Is the Price Right?

Chris Roush | February 23rd, 2012

Could you be charging more for your products or services? Every smart business owner is continually analyzing people costs and product and market profitability. 

If adequate information is available in the market for product costing, business owners will be more informed when evaluating the profitability of that market. To help gather this information, a company can undergo a pricing comparison study to determine whether its pricing is in-line with the local competition. 

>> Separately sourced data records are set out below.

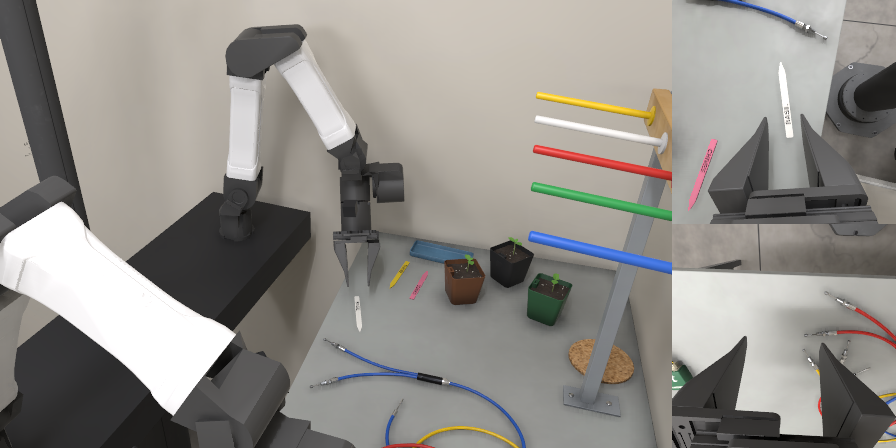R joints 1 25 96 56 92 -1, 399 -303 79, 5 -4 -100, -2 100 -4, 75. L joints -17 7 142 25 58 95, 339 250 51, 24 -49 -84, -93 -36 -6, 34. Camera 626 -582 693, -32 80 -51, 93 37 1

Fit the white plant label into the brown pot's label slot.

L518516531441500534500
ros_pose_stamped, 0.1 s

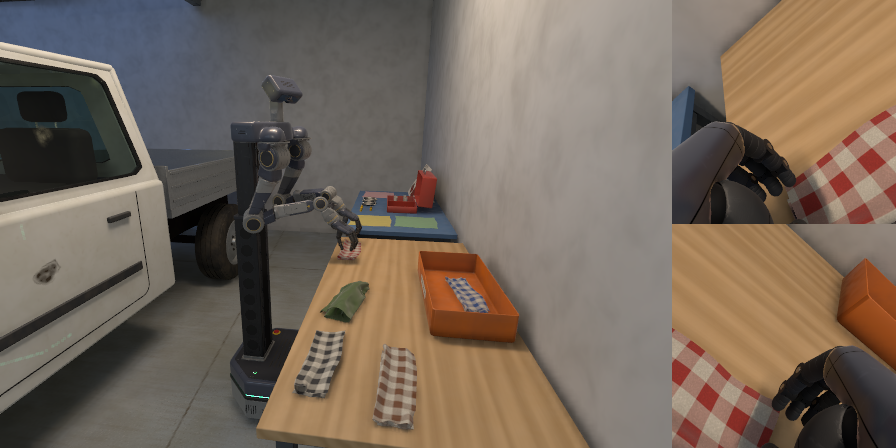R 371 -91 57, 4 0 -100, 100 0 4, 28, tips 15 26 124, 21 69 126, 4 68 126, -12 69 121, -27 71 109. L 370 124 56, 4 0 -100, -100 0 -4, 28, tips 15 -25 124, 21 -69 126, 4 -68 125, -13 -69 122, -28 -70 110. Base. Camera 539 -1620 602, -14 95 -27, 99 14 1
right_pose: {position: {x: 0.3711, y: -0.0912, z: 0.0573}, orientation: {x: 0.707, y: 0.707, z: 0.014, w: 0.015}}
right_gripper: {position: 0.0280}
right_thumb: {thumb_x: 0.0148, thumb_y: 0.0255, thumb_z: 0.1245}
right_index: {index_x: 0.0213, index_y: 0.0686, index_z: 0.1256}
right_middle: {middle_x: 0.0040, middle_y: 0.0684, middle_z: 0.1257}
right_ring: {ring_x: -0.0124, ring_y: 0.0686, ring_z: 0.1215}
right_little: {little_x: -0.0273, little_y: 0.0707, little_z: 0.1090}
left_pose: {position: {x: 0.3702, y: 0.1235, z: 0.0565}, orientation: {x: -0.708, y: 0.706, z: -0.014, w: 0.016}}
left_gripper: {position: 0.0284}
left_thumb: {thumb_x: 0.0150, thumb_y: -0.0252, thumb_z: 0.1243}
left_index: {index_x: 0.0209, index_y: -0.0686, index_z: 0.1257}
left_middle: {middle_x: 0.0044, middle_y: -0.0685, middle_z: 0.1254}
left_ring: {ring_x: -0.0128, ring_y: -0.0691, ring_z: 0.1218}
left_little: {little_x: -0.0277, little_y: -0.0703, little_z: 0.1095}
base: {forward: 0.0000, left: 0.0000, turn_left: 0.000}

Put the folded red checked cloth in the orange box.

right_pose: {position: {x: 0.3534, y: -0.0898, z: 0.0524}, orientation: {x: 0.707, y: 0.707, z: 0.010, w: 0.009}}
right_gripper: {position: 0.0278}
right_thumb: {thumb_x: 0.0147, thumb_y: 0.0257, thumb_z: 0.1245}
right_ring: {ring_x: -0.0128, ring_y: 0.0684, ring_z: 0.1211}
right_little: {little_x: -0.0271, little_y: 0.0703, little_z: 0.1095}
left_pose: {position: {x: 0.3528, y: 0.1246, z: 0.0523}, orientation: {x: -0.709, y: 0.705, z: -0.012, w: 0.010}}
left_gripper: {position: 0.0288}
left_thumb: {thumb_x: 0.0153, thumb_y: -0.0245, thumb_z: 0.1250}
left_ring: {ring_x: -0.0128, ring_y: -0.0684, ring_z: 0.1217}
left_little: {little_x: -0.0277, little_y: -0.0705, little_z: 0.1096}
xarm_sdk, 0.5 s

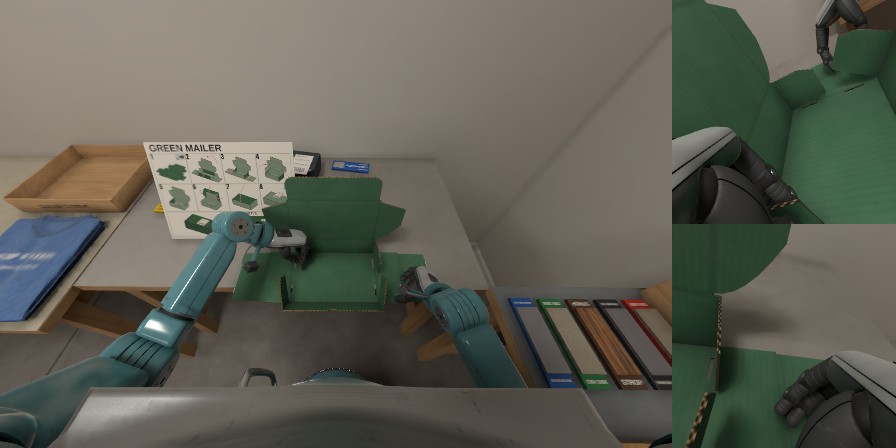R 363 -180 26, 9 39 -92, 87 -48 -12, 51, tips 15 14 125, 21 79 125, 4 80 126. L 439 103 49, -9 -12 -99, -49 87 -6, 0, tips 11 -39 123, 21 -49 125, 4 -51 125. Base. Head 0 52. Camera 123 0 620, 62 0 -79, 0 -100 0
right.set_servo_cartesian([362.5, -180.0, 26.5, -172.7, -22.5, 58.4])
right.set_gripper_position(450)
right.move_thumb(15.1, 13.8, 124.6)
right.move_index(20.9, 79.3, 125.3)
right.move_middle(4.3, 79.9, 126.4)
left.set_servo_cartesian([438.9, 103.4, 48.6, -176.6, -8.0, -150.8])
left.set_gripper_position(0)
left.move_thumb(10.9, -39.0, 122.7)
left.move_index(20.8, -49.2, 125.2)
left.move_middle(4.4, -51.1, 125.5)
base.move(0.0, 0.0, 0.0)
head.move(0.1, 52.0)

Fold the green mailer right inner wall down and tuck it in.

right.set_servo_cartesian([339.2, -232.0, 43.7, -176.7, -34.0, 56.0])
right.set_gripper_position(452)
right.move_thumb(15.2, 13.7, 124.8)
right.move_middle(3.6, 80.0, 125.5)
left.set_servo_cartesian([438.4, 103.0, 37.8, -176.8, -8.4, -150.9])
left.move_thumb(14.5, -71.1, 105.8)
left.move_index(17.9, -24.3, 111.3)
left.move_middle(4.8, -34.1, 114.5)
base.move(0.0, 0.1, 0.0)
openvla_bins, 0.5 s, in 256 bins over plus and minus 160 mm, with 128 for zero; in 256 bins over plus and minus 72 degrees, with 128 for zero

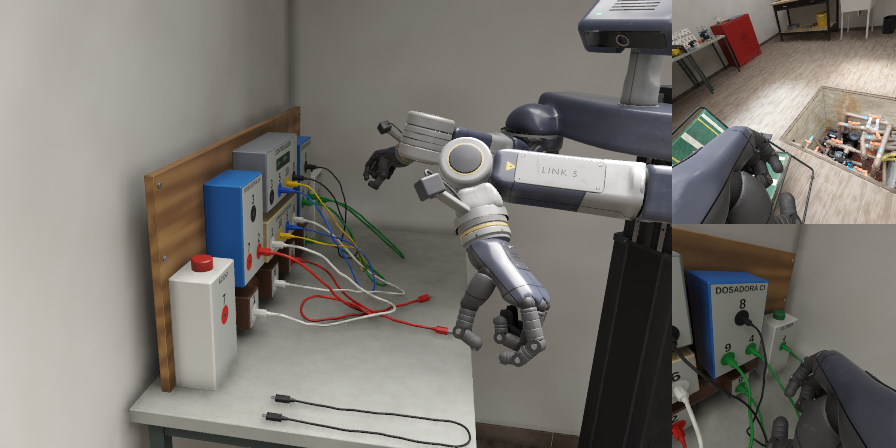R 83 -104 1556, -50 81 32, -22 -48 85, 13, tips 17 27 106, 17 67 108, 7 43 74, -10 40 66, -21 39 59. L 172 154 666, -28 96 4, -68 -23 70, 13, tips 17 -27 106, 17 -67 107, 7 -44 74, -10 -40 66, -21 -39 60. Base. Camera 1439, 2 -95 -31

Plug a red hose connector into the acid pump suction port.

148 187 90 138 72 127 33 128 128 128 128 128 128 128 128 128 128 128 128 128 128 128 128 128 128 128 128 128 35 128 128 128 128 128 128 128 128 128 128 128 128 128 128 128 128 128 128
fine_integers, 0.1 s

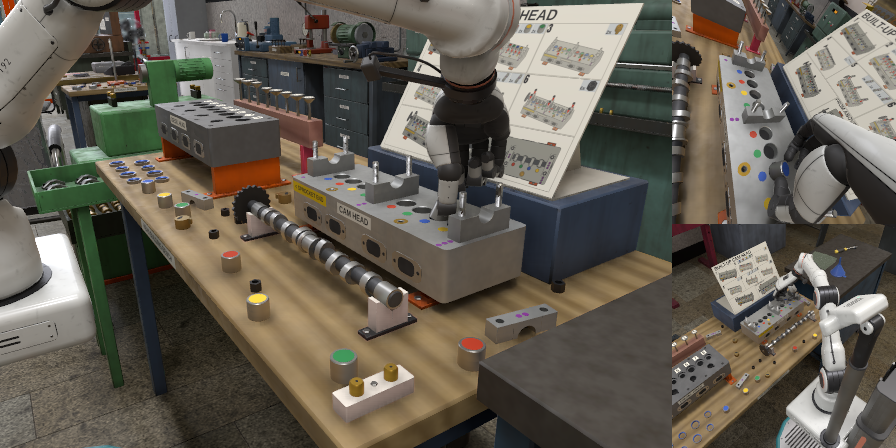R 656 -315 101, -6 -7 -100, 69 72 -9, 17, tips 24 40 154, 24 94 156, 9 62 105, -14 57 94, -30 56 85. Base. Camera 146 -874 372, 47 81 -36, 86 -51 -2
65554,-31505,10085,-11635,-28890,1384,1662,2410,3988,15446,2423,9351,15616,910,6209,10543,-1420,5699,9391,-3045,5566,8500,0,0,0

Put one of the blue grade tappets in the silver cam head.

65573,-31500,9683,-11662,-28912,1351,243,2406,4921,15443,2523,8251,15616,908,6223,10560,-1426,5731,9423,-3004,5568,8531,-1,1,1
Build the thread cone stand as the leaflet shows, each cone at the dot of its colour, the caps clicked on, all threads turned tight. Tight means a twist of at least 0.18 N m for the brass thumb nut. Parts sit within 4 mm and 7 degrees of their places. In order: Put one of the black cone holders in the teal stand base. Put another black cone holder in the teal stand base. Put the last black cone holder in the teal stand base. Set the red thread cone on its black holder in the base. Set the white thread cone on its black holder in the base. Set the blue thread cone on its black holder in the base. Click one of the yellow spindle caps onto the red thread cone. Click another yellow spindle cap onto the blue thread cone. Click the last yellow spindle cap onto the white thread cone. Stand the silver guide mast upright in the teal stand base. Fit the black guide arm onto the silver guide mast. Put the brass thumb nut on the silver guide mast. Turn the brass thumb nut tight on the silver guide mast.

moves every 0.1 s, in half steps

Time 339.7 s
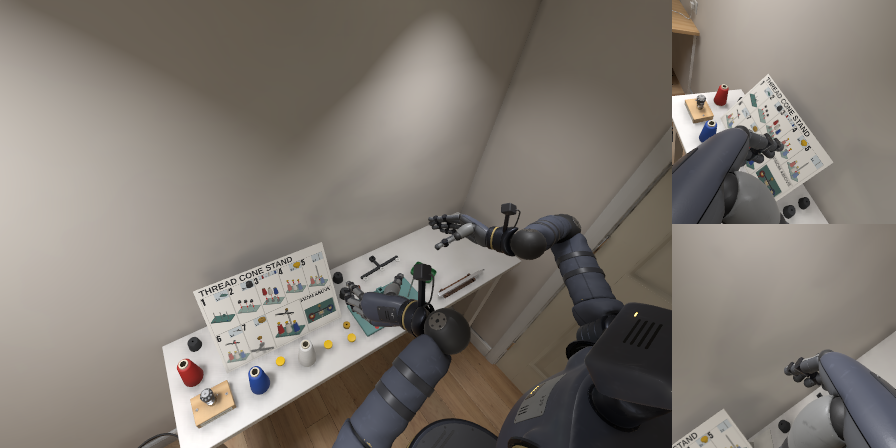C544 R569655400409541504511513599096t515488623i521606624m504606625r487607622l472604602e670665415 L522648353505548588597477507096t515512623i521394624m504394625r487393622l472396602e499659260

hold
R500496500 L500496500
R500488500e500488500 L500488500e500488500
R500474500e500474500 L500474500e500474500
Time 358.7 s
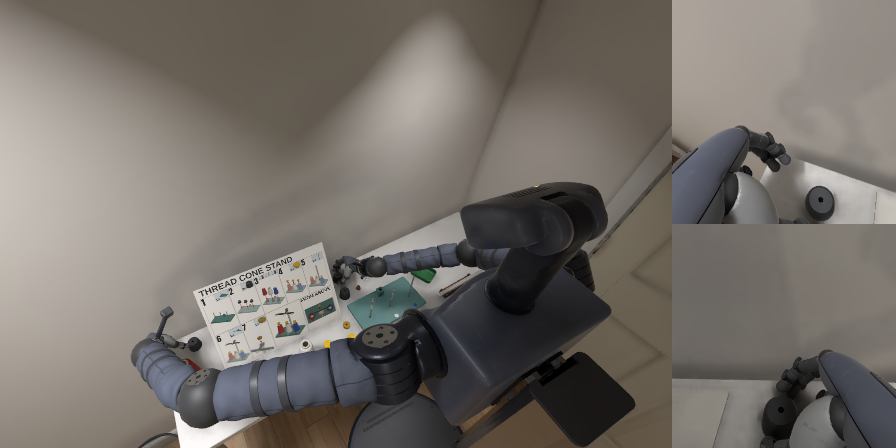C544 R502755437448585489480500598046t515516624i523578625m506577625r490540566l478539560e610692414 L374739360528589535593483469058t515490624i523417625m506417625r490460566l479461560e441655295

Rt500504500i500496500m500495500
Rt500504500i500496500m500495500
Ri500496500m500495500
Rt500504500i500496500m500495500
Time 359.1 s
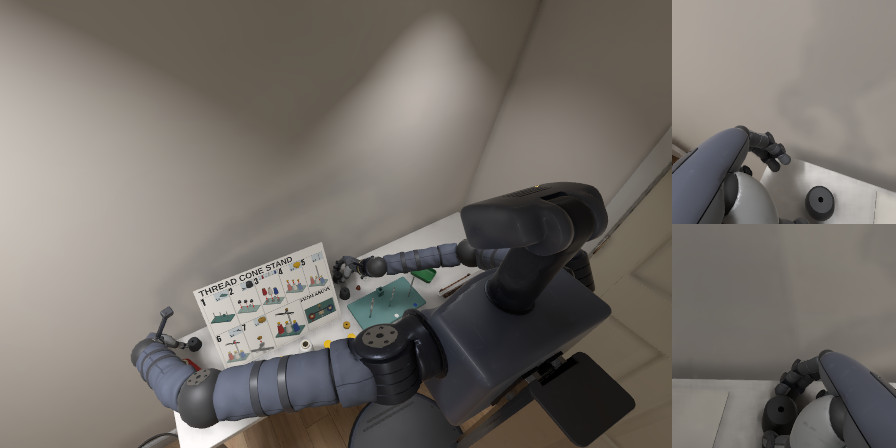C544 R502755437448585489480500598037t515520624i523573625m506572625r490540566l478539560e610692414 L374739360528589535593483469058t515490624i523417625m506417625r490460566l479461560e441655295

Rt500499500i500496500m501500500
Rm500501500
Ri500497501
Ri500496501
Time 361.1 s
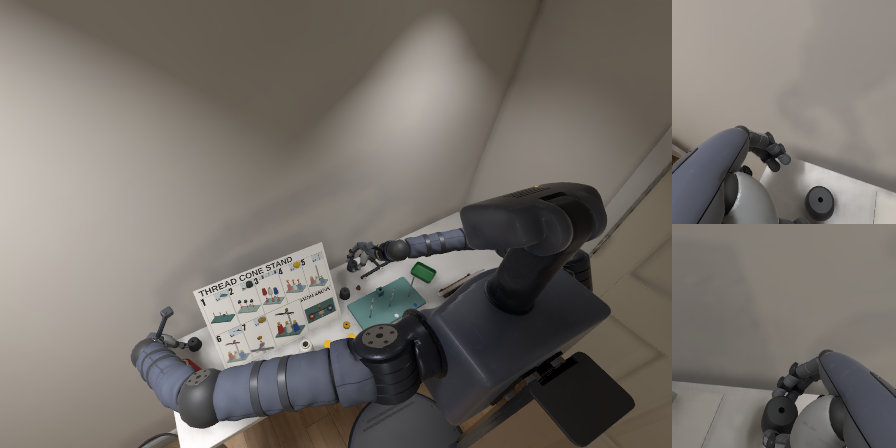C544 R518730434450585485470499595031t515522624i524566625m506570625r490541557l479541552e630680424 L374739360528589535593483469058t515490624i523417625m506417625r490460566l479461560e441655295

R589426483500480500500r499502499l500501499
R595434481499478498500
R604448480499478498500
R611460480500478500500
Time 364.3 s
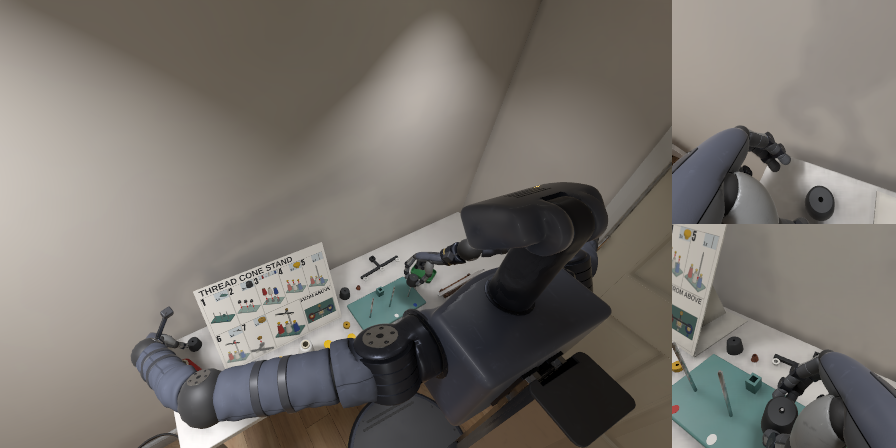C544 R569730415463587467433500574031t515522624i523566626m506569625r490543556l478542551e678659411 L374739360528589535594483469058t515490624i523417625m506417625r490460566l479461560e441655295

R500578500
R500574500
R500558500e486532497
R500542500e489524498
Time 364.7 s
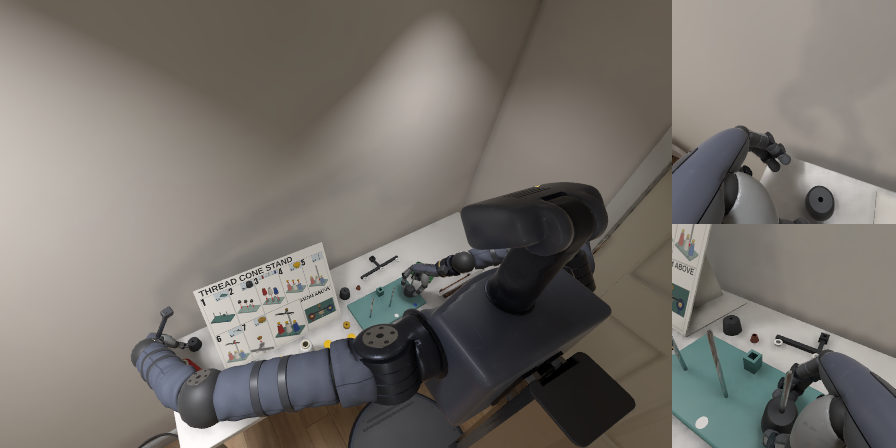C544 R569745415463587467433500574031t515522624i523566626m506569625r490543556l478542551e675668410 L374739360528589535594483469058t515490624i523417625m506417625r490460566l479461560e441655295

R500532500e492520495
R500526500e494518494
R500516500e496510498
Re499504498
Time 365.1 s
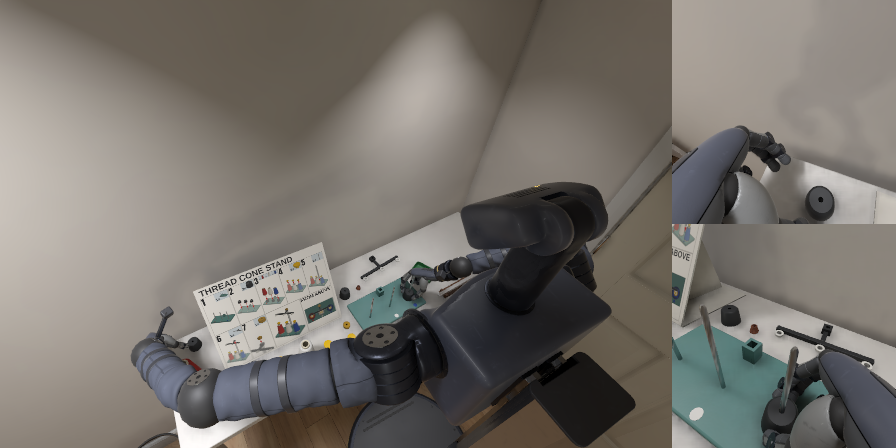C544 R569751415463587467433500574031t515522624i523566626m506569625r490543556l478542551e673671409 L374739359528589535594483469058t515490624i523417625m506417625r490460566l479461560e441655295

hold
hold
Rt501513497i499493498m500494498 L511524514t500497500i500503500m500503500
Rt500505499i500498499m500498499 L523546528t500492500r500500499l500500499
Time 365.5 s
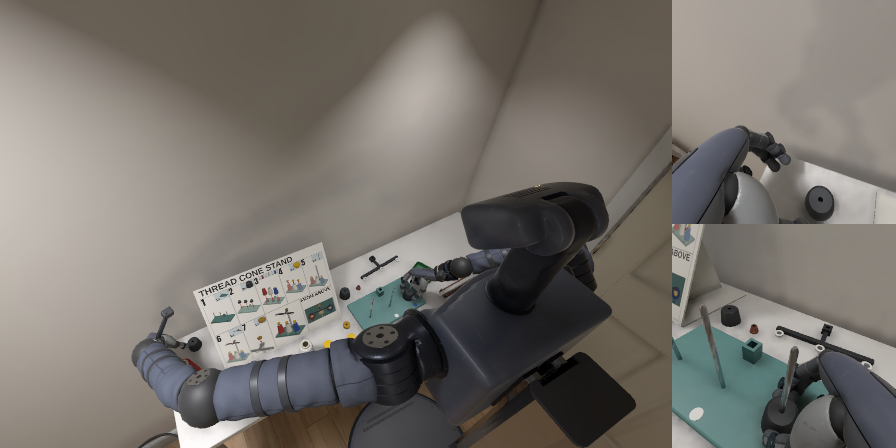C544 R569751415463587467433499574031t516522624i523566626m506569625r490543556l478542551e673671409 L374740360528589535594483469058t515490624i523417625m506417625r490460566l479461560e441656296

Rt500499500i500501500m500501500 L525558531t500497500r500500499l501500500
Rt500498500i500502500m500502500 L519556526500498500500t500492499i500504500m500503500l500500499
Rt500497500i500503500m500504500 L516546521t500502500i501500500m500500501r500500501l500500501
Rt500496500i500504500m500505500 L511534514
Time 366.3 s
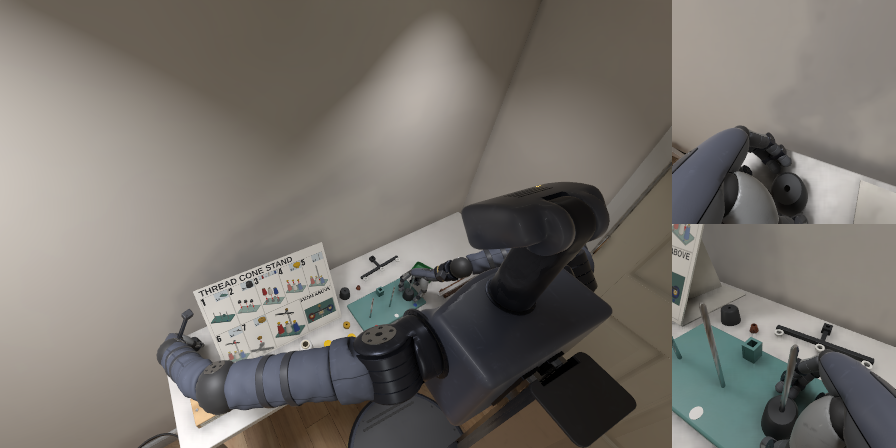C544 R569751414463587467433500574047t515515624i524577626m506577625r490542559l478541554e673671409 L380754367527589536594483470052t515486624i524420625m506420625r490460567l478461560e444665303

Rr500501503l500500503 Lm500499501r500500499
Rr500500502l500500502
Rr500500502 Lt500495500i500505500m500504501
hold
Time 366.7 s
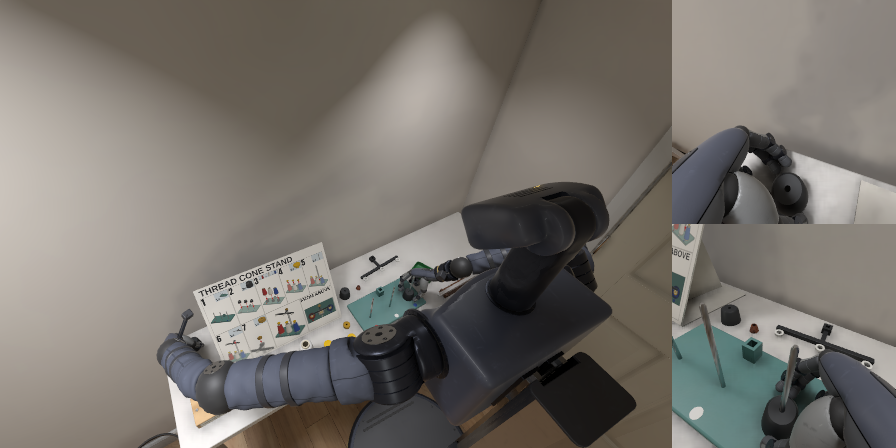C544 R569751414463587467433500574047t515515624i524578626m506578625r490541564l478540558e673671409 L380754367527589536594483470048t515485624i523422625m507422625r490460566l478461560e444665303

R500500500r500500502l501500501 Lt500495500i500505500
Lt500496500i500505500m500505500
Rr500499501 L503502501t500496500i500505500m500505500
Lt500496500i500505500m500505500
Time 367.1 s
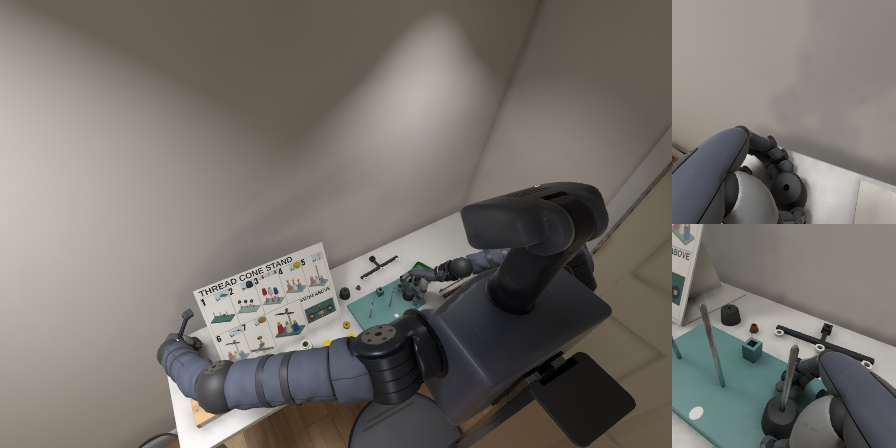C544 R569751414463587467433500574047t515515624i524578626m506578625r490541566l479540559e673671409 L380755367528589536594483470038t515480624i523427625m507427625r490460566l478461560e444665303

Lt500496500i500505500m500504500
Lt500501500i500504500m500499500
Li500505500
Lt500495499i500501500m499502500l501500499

To do so, the company should: 

  • Monitor competitors’ prices of the same or similar products across different markets.
  • Identify pricing trends by product and/or product group (and by season and market).
  • Evaluate the gross margin dollars and percent generated by a product group and recommend price increases or decreases.
  • Indicate specific product “winners” and “losers.”
  • Plan for these products once they have been identified.
  • Increase the selling price of certain products (if the market will accept a higher price).
  • Maintain prices based upon its formal pricing strategy. 

Selective price increases may increase the direct margin without reducing volume. Very small increases in gross sales prices can have very large and beneficial effects on profits.  Increasing direct margin through carefully planned price increases should be a constant element in sales planning because the leverage on profits is so large. 

It is essential to properly price products to cover all of the direct costs and overhead and to make a profit to keep your business going!